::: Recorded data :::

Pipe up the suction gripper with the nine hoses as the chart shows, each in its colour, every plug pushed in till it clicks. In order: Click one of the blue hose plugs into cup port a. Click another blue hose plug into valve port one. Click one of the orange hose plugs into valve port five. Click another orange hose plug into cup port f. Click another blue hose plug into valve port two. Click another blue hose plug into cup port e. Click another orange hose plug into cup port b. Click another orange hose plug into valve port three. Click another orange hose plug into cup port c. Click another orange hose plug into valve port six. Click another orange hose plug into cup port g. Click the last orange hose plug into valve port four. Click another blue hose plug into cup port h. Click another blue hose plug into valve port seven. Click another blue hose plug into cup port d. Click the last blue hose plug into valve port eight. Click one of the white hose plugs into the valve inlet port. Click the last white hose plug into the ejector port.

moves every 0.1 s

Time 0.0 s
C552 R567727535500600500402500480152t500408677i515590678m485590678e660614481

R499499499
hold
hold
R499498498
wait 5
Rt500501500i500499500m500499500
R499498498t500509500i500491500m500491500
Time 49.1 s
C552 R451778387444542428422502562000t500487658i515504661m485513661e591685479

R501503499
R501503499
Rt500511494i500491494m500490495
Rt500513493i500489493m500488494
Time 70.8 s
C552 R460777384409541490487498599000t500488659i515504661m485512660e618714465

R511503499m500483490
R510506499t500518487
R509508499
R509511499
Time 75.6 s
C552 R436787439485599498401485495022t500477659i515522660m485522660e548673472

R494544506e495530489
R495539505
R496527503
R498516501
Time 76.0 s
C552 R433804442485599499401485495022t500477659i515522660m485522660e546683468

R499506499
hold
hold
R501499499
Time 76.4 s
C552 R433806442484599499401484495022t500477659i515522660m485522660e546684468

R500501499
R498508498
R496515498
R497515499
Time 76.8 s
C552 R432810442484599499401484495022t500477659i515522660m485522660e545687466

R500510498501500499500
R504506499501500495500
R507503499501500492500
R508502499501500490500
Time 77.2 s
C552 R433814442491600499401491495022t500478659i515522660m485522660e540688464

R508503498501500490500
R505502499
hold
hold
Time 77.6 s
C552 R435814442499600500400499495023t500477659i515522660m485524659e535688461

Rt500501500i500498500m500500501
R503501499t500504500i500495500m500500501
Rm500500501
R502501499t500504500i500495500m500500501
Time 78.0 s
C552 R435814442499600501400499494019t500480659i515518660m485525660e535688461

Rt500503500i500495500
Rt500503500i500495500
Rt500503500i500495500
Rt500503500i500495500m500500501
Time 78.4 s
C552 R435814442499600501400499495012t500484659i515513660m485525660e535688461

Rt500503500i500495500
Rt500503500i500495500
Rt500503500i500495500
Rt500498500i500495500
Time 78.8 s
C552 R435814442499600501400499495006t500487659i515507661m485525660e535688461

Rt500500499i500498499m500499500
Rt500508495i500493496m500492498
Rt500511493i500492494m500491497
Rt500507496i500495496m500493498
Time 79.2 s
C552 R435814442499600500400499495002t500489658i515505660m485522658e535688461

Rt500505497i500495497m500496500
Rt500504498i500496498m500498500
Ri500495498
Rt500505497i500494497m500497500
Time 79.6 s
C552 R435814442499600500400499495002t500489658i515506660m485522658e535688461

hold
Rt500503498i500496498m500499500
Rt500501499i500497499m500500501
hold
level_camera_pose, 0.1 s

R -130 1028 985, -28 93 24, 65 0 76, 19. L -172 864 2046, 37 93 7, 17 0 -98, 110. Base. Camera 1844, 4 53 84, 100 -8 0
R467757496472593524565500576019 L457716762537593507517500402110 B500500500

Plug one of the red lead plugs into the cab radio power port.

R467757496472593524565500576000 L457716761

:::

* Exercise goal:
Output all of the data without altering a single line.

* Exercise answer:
Pipe up the suction gripper with the nine hoses as the chart shows, each in its colour, every plug pushed in till it clicks. In order: Click one of the blue hose plugs into cup port a. Click another blue hose plug into valve port one. Click one of the orange hose plugs into valve port five. Click another orange hose plug into cup port f. Click another blue hose plug into valve port two. Click another blue hose plug into cup port e. Click another orange hose plug into cup port b. Click another orange hose plug into valve port three. Click another orange hose plug into cup port c. Click another orange hose plug into valve port six. Click another orange hose plug into cup port g. Click the last orange hose plug into valve port four. Click another blue hose plug into cup port h. Click another blue hose plug into valve port seven. Click another blue hose plug into cup port d. Click the last blue hose plug into valve port eight. Click one of the white hose plugs into the valve inlet port. Click the last white hose plug into the ejector port.

moves every 0.1 s

Time 0.0 s
C552 R567727535500600500402500480152t500408677i515590678m485590678e660614481

R499499499
hold
hold
R499498498
wait 5
Rt500501500i500499500m500499500
R499498498t500509500i500491500m500491500
Time 49.1 s
C552 R451778387444542428422502562000t500487658i515504661m485513661e591685479

R501503499
R501503499
Rt500511494i500491494m500490495
Rt500513493i500489493m500488494
Time 70.8 s
C552 R460777384409541490487498599000t500488659i515504661m485512660e618714465

R511503499m500483490
R510506499t500518487
R509508499
R509511499
Time 75.6 s
C552 R436787439485599498401485495022t500477659i515522660m485522660e548673472

R494544506e495530489
R495539505
R496527503
R498516501
Time 76.0 s
C552 R433804442485599499401485495022t500477659i515522660m485522660e546683468

R499506499
hold
hold
R501499499
Time 76.4 s
C552 R433806442484599499401484495022t500477659i515522660m485522660e546684468

R500501499
R498508498
R496515498
R497515499
Time 76.8 s
C552 R432810442484599499401484495022t500477659i515522660m485522660e545687466

R500510498501500499500
R504506499501500495500
R507503499501500492500
R508502499501500490500
Time 77.2 s
C552 R433814442491600499401491495022t500478659i515522660m485522660e540688464

R508503498501500490500
R505502499
hold
hold
Time 77.6 s
C552 R435814442499600500400499495023t500477659i515522660m485524659e535688461

Rt500501500i500498500m500500501
R503501499t500504500i500495500m500500501
Rm500500501
R502501499t500504500i500495500m500500501
Time 78.0 s
C552 R435814442499600501400499494019t500480659i515518660m485525660e535688461

Rt500503500i500495500
Rt500503500i500495500
Rt500503500i500495500
Rt500503500i500495500m500500501
Time 78.4 s
C552 R435814442499600501400499495012t500484659i515513660m485525660e535688461

Rt500503500i500495500
Rt500503500i500495500
Rt500503500i500495500
Rt500498500i500495500
Time 78.8 s
C552 R435814442499600501400499495006t500487659i515507661m485525660e535688461

Rt500500499i500498499m500499500
Rt500508495i500493496m500492498
Rt500511493i500492494m500491497
Rt500507496i500495496m500493498
Time 79.2 s
C552 R435814442499600500400499495002t500489658i515505660m485522658e535688461

Rt500505497i500495497m500496500
Rt500504498i500496498m500498500
Ri500495498
Rt500505497i500494497m500497500
Time 79.6 s
C552 R435814442499600500400499495002t500489658i515506660m485522658e535688461

hold
Rt500503498i500496498m500499500
Rt500501499i500497499m500500501
hold
level_camera_pose, 0.1 s

R -130 1028 985, -28 93 24, 65 0 76, 19. L -172 864 2046, 37 93 7, 17 0 -98, 110. Base. Camera 1844, 4 53 84, 100 -8 0
R467757496472593524565500576019 L457716762537593507517500402110 B500500500

Plug one of the red lead plugs into the cab radio power port.

R467757496472593524565500576000 L457716761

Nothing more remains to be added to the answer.